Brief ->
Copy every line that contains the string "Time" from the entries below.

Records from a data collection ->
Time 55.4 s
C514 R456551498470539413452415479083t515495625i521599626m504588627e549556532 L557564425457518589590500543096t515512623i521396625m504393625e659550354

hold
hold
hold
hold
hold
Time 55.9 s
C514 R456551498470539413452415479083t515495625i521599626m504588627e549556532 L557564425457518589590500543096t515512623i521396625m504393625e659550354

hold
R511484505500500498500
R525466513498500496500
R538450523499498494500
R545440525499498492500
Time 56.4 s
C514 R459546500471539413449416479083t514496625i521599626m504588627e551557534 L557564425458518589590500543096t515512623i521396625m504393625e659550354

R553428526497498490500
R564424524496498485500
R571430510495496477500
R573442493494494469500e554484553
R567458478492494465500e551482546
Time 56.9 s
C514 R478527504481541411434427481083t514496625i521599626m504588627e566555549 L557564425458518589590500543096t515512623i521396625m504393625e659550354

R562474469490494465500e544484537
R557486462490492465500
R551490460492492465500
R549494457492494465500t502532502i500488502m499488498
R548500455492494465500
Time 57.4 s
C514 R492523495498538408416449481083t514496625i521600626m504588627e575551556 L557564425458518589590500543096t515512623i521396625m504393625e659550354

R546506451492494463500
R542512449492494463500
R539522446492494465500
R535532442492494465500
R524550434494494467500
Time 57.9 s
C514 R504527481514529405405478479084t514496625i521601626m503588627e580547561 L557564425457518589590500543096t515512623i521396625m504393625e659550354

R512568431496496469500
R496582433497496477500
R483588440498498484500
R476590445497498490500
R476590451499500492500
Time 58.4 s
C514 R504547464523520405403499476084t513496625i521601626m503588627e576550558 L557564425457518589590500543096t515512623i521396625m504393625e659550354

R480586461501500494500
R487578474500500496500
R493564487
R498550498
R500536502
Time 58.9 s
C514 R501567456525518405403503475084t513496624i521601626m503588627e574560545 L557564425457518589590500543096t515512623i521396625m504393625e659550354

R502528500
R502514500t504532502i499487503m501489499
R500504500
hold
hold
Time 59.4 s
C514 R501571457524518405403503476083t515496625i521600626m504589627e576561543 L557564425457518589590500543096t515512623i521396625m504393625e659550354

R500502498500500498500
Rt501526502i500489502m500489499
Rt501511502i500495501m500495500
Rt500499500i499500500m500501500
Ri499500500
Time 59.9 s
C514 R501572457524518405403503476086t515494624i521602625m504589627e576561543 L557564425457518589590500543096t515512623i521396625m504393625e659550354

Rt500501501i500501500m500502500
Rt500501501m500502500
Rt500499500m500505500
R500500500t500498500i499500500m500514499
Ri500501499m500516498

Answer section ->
Time 55.4 s
Time 55.9 s
Time 56.4 s
Time 56.9 s
Time 57.4 s
Time 57.9 s
Time 58.4 s
Time 58.9 s
Time 59.4 s
Time 59.9 s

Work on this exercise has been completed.